One critical nuance is getting lost in the hype. When the FDA removed 12 peptides from Category 2 in April 2026, peptide enthusiasts celebrated like their team won the Super Bowl. But removal from Category 2 does not equal approval.
The FDA uses three categories for bulk drug substances. Category 1 means the FDA generally does not intend to take enforcement action against compounding if other conditions are met. Category 2 means it poses significant safety concerns and can't be compounded. Category 3 means the substance was nominated with insufficient supporting information for FDA evaluation.
Most of those 12 peptides, including BPC-157 and injectable GHK-Cu, landed in regulatory limbo.

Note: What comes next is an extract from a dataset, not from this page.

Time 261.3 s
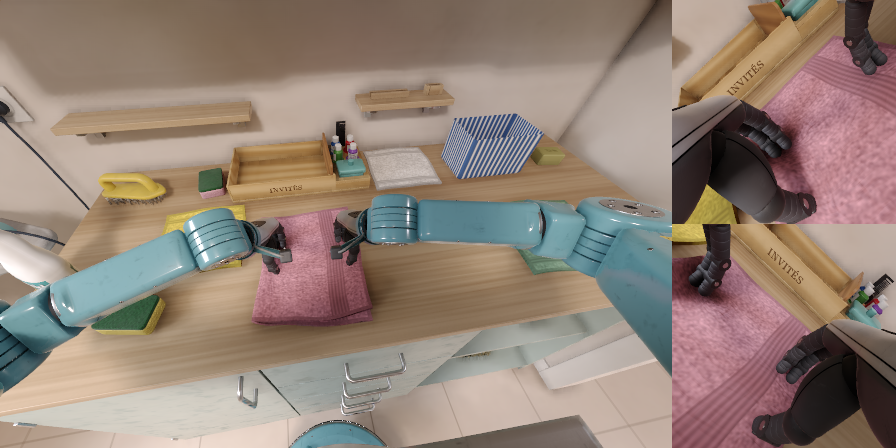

They're no longer banned, but they're not approved either. Legal analyses confirm that compounding pharmacies still lack a lawful basis to use them for human patients. The July meeting is the next domino: if the PCAC recommends adding these peptides to the 503A bulk drug substances list, that could finally open the door.
All of this plays out against a booming underground. The U.S. gray-market peptide industry runs an estimated $250–300 million annually, with imports from international pharmacies reportedly jumping 70% between 2024 and 2025. Vendors slap "research use only" labels on products clearly marketed for human injection. Crypto-enabled peptide sales hit a $100 million annual run rate in 2026, according to on-chain estimates.
Supporters of broader access argue that clearer rules will pull users out of this sketchy ecosystem and into regulated medical channels. That's not a crazy argument. But critics counter that loosening restrictions without robust clinical data just puts a government stamp on substances that haven't earned it.
Former FDA official Dr. Peter Lurie, now at the Center for Science in the Public Interest, called the idea of letting largely untested peptides flow through compounding channels a "profound threat" to the drug-vetting system. His worry: if compounding becomes commercially attractive enough, companies will have every incentive to skip Phase III trials entirely.
The PCAC meets July 23–24. If the panel votes to recommend these peptides for the 503A list, the FDA would then need to formally add them through the Federal Register. That process takes time, but the political pressure is enormous.
Five more peptides are already scheduled for PCAC review before February 2027. Public health groups, including Public Citizen, are pushing back hard, urging the FDA to require full drug approval with real clinical trials instead of the compounding shortcut.
The deeper question isn't really about peptides at all. It's about whether advisory committees are supposed to be guardrails or rubber stamps. If a panel stacked with people who profit from a "yes" vote delivers that yes, it won't just open the door for BPC-157. It'll set a template for how regulatory decisions get made in this administration, on vaccines, supplements, and anything else where ideology and commerce intersect.
The jury, in other words, is very much still out. It's just that some of them own the store.